第23話 死体あさり
ちとグロいかもです。
異世界での人間とのファーストコンタクトが交通事故によるものだと誰が予想できただろう。
そして、まさか、この平野で交通事故を起こすと誰が予想できただろう。
いや、この地面でつぶれた肉体の持ち主Aがなぜ方向変換せず、まっすぐ離れるように逃げたのかは理解できなくもない。この円筒の直径はAの推定身長をはるかに超える。この巨体がブレーキのない状態で突っ込んできたら、小回りが利かないことに気づかずにより距離を取るように逃げるだろう。少なくとも自分ならそうする。

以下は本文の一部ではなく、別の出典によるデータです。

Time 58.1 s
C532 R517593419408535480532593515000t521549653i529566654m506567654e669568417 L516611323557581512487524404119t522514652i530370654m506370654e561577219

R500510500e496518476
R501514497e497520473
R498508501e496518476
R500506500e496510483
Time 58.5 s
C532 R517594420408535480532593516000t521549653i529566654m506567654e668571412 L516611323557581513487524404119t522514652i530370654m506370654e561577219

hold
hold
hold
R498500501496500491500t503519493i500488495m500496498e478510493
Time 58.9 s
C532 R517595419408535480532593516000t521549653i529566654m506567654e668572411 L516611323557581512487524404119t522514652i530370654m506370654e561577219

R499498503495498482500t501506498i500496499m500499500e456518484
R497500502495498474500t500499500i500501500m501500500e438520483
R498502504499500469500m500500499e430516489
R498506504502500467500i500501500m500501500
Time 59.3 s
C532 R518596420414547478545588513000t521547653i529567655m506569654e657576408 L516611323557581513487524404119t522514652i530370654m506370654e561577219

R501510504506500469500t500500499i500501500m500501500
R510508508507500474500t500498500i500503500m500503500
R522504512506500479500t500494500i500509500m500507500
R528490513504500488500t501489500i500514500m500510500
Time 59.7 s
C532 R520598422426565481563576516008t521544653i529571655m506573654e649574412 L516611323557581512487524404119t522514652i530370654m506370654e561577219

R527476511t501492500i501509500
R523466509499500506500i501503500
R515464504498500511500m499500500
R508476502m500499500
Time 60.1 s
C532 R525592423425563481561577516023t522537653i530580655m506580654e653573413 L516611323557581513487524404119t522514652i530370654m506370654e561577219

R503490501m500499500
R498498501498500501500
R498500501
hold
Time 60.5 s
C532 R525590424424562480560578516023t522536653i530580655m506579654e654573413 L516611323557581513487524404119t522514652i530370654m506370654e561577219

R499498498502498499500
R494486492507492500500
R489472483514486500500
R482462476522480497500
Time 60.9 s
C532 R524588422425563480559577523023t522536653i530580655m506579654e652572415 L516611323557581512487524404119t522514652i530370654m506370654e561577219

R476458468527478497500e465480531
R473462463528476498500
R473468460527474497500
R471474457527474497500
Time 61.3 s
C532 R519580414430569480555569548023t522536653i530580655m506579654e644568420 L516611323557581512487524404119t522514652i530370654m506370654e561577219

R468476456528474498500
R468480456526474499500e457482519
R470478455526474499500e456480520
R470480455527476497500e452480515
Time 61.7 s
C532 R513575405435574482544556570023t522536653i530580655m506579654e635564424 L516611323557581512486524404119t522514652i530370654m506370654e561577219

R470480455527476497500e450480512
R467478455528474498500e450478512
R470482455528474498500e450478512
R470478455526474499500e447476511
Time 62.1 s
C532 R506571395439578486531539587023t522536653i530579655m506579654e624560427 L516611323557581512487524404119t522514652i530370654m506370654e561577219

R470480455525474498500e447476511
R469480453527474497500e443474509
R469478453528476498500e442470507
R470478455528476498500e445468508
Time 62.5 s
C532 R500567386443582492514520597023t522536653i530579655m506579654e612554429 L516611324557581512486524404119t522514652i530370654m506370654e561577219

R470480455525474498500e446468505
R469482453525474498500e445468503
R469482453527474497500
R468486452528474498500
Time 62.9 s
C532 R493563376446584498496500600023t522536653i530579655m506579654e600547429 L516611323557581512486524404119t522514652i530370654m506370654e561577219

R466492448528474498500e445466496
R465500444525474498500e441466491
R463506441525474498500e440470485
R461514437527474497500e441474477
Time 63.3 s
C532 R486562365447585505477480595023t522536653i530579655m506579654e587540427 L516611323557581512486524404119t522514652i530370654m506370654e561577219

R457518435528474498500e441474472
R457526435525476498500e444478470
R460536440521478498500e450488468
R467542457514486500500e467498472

まずは周囲の安全確認。怪我人を救助するときの最初に行うべき行動だ。今回は意味が違うが。
さて、この状態では死んでいると考えていいだろう。死んでなくても証人を残さぬよう殺す。
まずその全身を覆い、頸部と四肢の関節部を溶かす。これで生きていたとしてもほぼ行動不能。まあ【溶解液】に溶かされるようではその生命力もたかが知れている。
次に脳を含め内臓を一息に取り込む。胃の未消化物はこの世界での食生活をうかがい知れるサンプルとなるためとっておく。
さらに残ったものから眼球の残骸を取り出す。これがうまくいけば、念願の視覚を得られるかもしれない。
死亡直後しばらくなら培養液などで栄養しなくてもたぶん大丈夫。
残った肉体部には皮膚に一部魔力反応がみられる部分があったので大きめに切り出し、あとは消化してしまう。
残るは装備だが、胴体に纏っていたものを触ってみて、少し溶かしてみたところ、金属製ではなく、生物由来の素材であることは分かった。ただ、少し硬い。下半身にまとっていたズボン、靴含めて同様。革鎧という奴だろうか?【鑑定】。
名前:溶けかけの革鎧
溶けかけの革鎧。安物だったのにさらにみすぼらしく。
腰部の武器はっと・・・どうやら剣のようだ。さすがファンタジー。【鑑定】。
名前:鋼の剣
数打ち品の安物だが数度しか使われてないようで、刃こぼれも少ない。
日本刀やなんやのようにカーブがつけられてはいない。これが直剣というやつだろうか。
背負い袋に【魔力感知】の反応。無論【鑑定】。
名前:マジックバッグS
数打ち品のマジックバッグ。
・・・マジックバッグに数打ち品なんてあるんだ。
背負い袋をあさっていると、ファンタジー世界に似つかわしくないものが出てきた。すかさず、【鑑定】。
名前:魔砲ヴァリス
先込め式。長らく使われてきたもののため、銃身の歪みなどがみられ、もうそろそろ寿命。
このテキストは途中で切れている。